Çocuğun aldığı her ders, onun ilerleme grafiğini gösterir. Her ders, çocuk için anbean gelişme ve ilerleme safhasıdır. Dersler, çocuğa olumsuz bir zaman dilimi olarak yansıtılmamalı, çocuk öğretmeninin kendisi için bir kılavuz olduğunu hissetmeli, duyumsamalı. Derslerde hem bedensel hem de ruhsal gelişimi destekleyecek bilgiler verilmeli. İkbal, iyi bir eğitim sisteminin bedensel ve ruhsal güçleri eşit bir şekilde besleyebilen bir sistem olduğunu söyler. Çünkü “kâmil eğitim sisteminin amacı, pek çok bilimsel veriyi beyine depolamak değil, manevî bütünde saklı tüm güçleri ortaya çıkarmaktır.” İkbal, sağlıklı bireylerin yetişmesinin özverili öğretmenlere bağlı olduğunu savunur. Öğretmen bilinçsizse o eğitimden çıkan çocuklardan bir şeyler beklemek o çocuklara haksızlık olur: “Eğitimciler, mesleklerinin kutsallığı ve önemi doğrultusunda eğitim tarzlarını üst düzey bilimsel metodlara dayandırmalıdır.
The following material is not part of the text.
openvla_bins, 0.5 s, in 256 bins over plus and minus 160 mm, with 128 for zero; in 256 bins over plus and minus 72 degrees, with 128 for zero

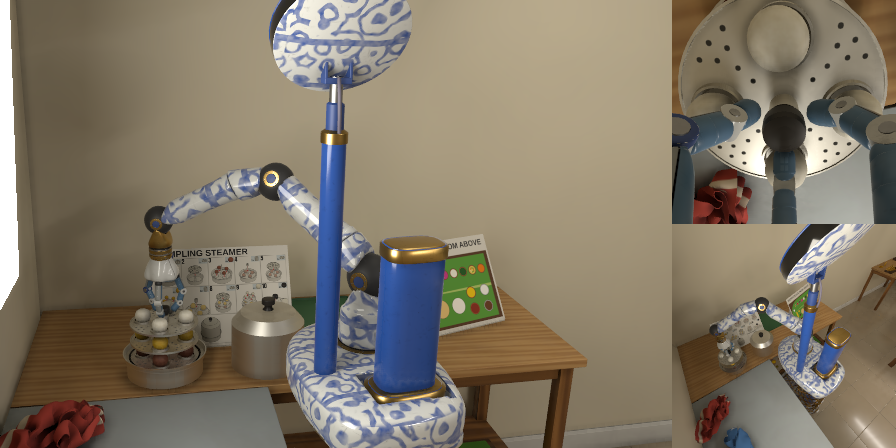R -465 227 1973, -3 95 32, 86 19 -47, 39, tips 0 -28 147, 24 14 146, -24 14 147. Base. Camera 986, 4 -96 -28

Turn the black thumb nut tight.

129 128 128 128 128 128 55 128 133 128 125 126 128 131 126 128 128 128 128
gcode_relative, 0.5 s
Bu metodlar sayesinde, ısısında ulusları en üst noktaya ulaştırabilecek o siyasî ve toplumsal yeşermenin saklı olduğu gerçek bilim aşkının doğacağı kesindir.”
Hece Yayınları'ndan çıkan Makaleler kitabı, Muhammed İkbal’in tam otuz makalesini okurlara aktarıyor. Seyyid Abdulvahid Mu’inî tarafından derlenen makalelerin çevirisi Celal Soydan tarafından yapılmış. “Çocuk Eğitimi” makalesi ise, Makaleler kitabının girişinde yer alıyor. İkbal’in çocuk eğitimine verdiği önemin göstergesidir bu. Söz konusu makalede on bir maddeyi takip ettiğimizde Sezai Karakoç, Cahit Zarifoğlu, Aliya İzzetbegoviç gibi isimlerin çocuk eğitimine bakışlarına benzer yaklaşımlara rastlıyoruz. Muhammed İkbal’in “Çocuk Eğitimi” başlıklı kısa makalesi, on bir maddede bir eğitim tasarısı sunuyor. Her bir maddenin hakkını vermek, her bir maddeyi uygulamaya koymak aslında çok kolay.
Ne ki günümüzün eğitimcileri prosedür işlerinden başlarını kaldırıp asıl meseleye bir türlü odaklanamıyor. Milli Eğitim, personel ve bina masraflarından asıl işi olan eğitim programıyla meşgul olamıyor. Öğrencileri ve öğretmenleri pasif olan bir eğitim sisteminden âtıl bireyler çıkar. Arzu edilen atılgan bireylerdir oysa. Çocuklarını ihmal eden bir ailenin parçalanması gibi toplum çocuklarını ihmal eder, onların eğitimine gereken özeni göstermezse parçalanır, kalkınamaz, üretemez, daima dışarıya bağımlı hâle gelir. İkbal, tasarladığı eğitim sisteminde buna dikkat çeker ve şöyle der: “Gerçeği söylemek gerekirse ulusun yücelmesinin kökleri çocuk eğitiminde yatar.”